JAKARTA, KAKINEWS.ID – Komisi Pemberantasan Korupsi (KPK) membongkar aliran uang Rp1,5 miliar dalam perkara dugaan suap pengurusan hak guna bangunan (HGB) PT Summarecon Agung Tbk di Kabupaten Bogor, Jawa Barat.

Uang tersebut disebut KPK diterima Erwin, yang diduga merupakan salah satu orang kepercayaan Menteri Agraria dan Tata Ruang/Kepala BPN Nusron Wahid. Uang itu berasal dari Presiden Direktur PT Summarecon Agung Tbk Adrianto Pitojo Adhi melalui pihak perantara.

Pelaksana Tugas Direktur Penyidikan KPK Achmad Taufik Husein mengungkapkan, perkara bermula ketika YA dan Rizal Pahlevi, yang disebut sebagai perantara pihak Summarecon, meminta bantuan Erwin untuk membuka blokir sejumlah sertifikat hak guna bangunan (SHGB) Summarecon serta membantu proses pemecahan HGB.

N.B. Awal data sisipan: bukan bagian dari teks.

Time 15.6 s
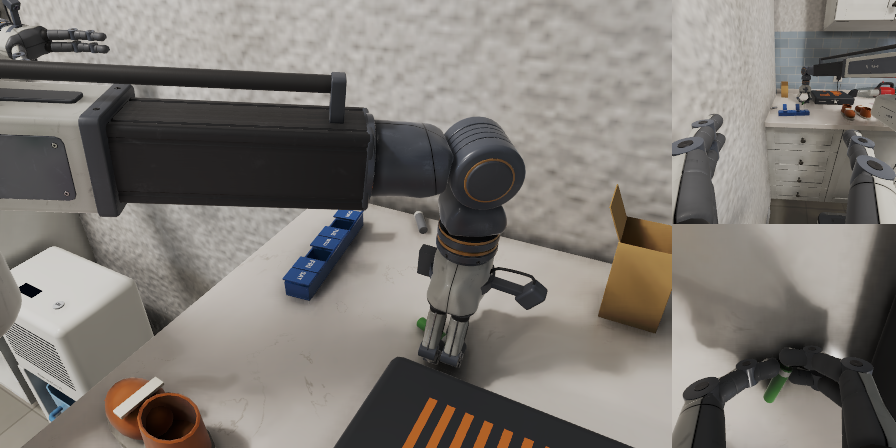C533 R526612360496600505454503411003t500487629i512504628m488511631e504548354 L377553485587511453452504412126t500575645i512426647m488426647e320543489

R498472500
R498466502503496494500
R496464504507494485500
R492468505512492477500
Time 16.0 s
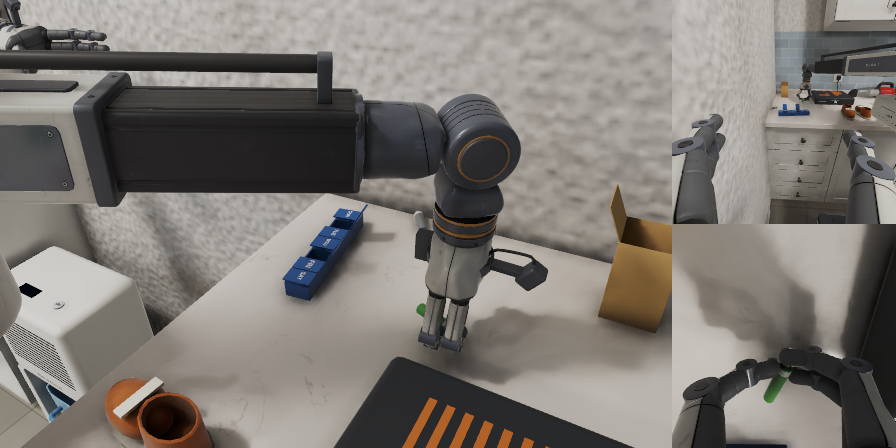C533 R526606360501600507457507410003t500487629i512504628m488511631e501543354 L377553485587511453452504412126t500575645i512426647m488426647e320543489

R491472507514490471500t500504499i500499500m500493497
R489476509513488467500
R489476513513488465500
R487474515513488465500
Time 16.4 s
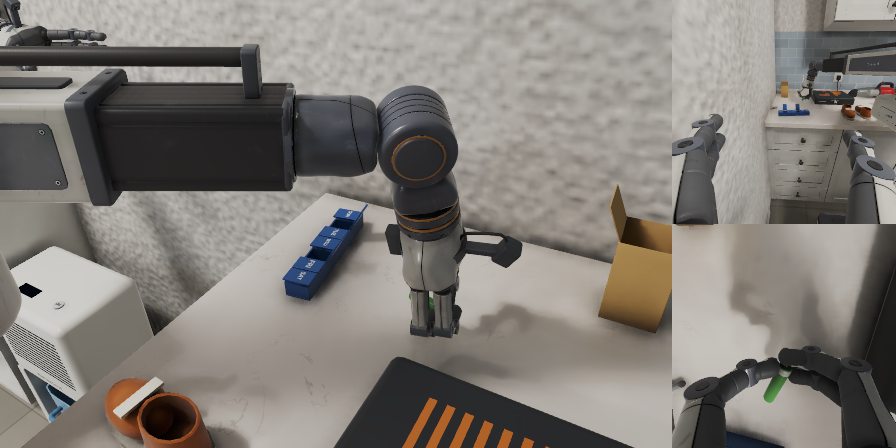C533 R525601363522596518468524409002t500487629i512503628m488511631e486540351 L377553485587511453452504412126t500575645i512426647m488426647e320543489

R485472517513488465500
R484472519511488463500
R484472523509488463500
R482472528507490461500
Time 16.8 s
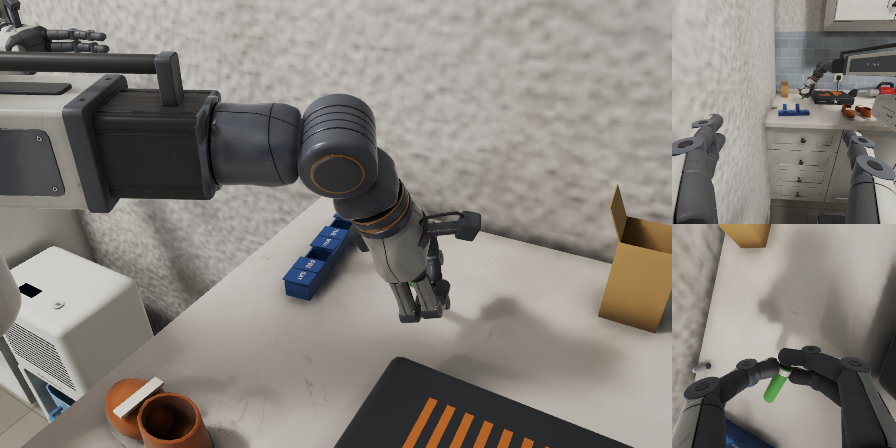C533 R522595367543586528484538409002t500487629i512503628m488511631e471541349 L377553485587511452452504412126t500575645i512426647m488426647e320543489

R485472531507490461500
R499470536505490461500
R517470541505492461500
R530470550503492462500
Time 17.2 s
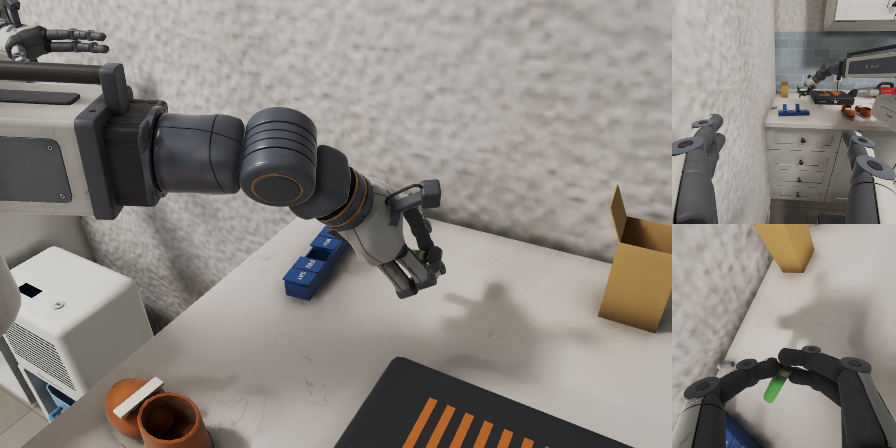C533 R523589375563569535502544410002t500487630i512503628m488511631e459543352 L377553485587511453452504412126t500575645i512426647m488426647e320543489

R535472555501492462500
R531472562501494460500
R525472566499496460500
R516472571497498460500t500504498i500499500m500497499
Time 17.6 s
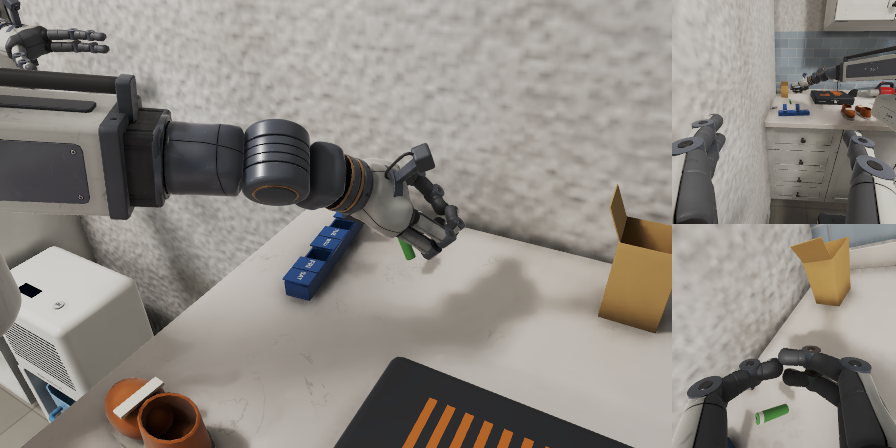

Menurut KPK, pada awal Agustus 2026 muncul permintaan biaya pengurusan sebesar Rp2 miliar. Permintaan tersebut disebut disampaikan Kepala Kantor Pertanahan Kabupaten Bogor I Sontang Coin Manurung melalui Erwin.

“SON melalui ERW meminta fee dengan kode ‘dua’ dan diduga sejumlah Rp2 M. Artinya, ‘dua’ itu Rp2 M,” ujar Taufik di Gedung Merah Putih KPK, Jakarta, Selasa (15/9/2026).

Namun, pihak Summarecon disebut hanya menyanggupi Rp1,5 miliar. Uang tersebut kemudian diserahkan Adrianto melalui YA dan Rizal Pahlevi kepada Erwin pada 27 Agustus 2026.

KPK mengungkap, dari Rp1,5 miliar yang diterima Erwin, sebesar Rp200 juta kemudian diserahkan kepada Sontang Coin di sebuah kafe di kawasan Jakarta Selatan.

KPK menyebut uang Rp200 juta tersebut berkaitan dengan fee pembukaan blokir dan pemecahan HGB untuk kepentingan pihak Summarecon.

Kasus ini mencuat setelah KPK menggelar operasi tangkap tangan (OTT) di kawasan Jabodetabek pada 14 September 2026. Operasi tersebut berkaitan dengan dugaan korupsi dalam pengurusan HGB PT Summarecon Agung Tbk di Kabupaten Bogor.

Sehari kemudian, KPK menetapkan delapan orang sebagai tersangka. Mereka antara lain Dirjen Pengendalian dan Penertiban Tanah dan Ruang Kementerian ATR/BPN Lampri, Kepala Kantor Pertanahan Kabupaten Bogor I Sontang Coin Manurung, Presiden Direktur PT Summarecon Agung Tbk Adrianto Pitojo Adhi, serta Rizal Pahlevi selaku pihak swasta atau perantara Summarecon.

Lima tersangka lainnya adalah mantan Bupati Kebumen Arif Sugiyanto, Ketua DPP Partai Golkar Fahd El Fouz alias Fahd Arafiq, serta Erwin dan Muhammad Fakhry. KPK menyebut empat tersangka, termasuk Erwin dan Muhammad Fakhry, diduga merupakan orang kepercayaan Nusron Wahid.

Terungkapnya aliran Rp1,5 miliar ini membuat penyidik KPK masih memiliki pekerjaan besar untuk menelusuri ke mana aliran uang tersebut berujung dan siapa saja yang diduga menikmati atau mengendalikan praktik pengurusan HGB tersebut.